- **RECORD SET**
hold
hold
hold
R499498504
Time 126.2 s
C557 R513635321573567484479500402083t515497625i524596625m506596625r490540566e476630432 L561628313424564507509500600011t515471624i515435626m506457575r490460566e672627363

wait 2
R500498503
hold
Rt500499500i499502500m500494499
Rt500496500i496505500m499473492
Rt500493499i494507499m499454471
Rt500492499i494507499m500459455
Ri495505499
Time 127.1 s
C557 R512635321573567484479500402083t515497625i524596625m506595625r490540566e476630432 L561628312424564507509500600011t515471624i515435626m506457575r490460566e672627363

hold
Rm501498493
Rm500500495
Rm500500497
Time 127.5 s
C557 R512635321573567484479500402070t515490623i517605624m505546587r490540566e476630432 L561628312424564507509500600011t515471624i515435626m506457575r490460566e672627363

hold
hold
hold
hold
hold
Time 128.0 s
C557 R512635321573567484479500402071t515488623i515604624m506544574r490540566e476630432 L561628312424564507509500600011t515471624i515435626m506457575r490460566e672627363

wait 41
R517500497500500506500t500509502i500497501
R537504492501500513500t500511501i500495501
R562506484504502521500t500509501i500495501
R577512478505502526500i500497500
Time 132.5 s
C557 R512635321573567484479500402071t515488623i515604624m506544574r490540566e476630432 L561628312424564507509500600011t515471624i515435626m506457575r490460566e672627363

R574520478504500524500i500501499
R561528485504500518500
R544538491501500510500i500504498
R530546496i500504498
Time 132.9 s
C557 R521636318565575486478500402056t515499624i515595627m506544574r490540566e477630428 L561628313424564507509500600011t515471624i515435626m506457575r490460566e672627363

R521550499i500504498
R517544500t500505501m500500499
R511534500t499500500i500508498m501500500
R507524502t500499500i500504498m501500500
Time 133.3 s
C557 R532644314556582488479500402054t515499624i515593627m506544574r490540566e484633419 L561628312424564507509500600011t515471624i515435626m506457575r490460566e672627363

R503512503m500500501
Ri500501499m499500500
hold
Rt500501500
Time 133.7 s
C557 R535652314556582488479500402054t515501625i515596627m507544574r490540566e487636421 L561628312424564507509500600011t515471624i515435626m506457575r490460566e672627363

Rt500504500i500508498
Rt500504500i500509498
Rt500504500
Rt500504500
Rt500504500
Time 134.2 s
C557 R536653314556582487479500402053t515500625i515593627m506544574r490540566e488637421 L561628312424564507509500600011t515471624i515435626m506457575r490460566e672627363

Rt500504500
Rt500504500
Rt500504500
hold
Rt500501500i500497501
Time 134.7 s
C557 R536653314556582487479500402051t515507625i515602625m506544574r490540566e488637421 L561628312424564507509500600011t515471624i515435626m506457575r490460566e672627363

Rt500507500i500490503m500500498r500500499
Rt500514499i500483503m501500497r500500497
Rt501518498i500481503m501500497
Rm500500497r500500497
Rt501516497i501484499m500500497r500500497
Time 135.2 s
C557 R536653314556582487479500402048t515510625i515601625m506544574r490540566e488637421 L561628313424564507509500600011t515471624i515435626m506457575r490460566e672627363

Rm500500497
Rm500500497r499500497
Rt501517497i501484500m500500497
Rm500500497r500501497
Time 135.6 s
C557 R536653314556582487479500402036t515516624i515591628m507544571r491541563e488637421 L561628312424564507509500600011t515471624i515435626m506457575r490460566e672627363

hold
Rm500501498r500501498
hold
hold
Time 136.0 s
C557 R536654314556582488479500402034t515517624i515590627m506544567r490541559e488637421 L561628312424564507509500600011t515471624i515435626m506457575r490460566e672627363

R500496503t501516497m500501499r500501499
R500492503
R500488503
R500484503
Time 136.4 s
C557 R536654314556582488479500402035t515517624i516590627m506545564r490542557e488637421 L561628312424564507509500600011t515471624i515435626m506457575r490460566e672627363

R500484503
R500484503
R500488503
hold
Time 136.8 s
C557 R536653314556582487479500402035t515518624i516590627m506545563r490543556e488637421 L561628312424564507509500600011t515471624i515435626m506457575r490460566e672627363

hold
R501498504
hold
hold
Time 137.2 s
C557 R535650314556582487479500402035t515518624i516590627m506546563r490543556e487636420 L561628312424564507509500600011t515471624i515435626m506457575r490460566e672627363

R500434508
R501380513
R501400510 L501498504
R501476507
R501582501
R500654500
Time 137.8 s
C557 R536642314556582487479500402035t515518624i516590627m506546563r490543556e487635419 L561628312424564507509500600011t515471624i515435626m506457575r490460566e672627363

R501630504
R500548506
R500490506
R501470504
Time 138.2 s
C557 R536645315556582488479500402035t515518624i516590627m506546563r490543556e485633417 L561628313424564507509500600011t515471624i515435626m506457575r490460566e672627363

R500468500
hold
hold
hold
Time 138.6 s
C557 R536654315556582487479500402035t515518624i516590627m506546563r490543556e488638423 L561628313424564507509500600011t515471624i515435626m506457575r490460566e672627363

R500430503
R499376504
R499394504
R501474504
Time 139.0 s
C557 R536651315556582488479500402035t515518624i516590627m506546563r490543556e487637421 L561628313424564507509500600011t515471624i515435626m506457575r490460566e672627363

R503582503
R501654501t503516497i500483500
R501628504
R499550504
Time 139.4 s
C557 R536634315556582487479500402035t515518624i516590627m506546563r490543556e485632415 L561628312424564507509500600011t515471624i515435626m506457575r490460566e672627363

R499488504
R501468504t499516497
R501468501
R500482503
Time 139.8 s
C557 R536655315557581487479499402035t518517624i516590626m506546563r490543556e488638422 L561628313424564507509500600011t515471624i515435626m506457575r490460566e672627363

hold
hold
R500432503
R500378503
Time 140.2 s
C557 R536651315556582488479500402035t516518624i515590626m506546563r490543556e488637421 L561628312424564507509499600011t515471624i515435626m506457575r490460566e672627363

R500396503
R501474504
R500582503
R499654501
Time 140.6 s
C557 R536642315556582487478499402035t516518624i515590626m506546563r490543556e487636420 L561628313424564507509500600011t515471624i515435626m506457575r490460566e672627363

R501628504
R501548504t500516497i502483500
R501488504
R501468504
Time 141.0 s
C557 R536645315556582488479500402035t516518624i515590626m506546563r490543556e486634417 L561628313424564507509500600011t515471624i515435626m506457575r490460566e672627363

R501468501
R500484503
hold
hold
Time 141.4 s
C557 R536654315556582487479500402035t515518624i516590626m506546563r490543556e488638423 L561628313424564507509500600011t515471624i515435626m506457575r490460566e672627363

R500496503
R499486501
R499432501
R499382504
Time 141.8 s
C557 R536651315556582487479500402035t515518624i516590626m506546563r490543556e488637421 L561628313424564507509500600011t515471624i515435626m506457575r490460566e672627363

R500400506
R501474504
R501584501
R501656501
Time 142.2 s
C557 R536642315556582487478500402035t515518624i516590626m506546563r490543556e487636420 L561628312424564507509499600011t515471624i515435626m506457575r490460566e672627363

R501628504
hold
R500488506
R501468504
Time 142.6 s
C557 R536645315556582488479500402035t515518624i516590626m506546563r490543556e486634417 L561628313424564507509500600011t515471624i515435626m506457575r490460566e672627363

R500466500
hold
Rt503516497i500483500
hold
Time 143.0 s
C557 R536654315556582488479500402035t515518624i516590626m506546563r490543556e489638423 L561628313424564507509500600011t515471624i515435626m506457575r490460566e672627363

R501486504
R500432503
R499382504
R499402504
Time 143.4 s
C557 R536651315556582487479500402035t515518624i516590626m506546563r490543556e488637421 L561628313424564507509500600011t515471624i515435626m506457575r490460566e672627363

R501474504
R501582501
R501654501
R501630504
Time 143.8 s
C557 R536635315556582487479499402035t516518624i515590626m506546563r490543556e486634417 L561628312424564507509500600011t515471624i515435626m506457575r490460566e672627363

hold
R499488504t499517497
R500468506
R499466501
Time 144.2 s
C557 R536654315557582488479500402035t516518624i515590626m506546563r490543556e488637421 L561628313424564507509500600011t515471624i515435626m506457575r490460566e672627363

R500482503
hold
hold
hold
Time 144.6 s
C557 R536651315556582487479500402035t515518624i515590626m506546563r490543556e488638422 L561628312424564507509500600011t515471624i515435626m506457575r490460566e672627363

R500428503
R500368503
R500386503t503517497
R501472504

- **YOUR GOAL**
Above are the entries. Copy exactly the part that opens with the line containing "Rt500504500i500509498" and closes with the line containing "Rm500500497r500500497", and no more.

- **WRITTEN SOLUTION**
Rt500504500i500509498
Rt500504500
Rt500504500
Rt500504500
Time 134.2 s
C557 R536653314556582487479500402053t515500625i515593627m506544574r490540566e488637421 L561628312424564507509500600011t515471624i515435626m506457575r490460566e672627363

Rt500504500
Rt500504500
Rt500504500
hold
Rt500501500i500497501
Time 134.7 s
C557 R536653314556582487479500402051t515507625i515602625m506544574r490540566e488637421 L561628312424564507509500600011t515471624i515435626m506457575r490460566e672627363

Rt500507500i500490503m500500498r500500499
Rt500514499i500483503m501500497r500500497
Rt501518498i500481503m501500497
Rm500500497r500500497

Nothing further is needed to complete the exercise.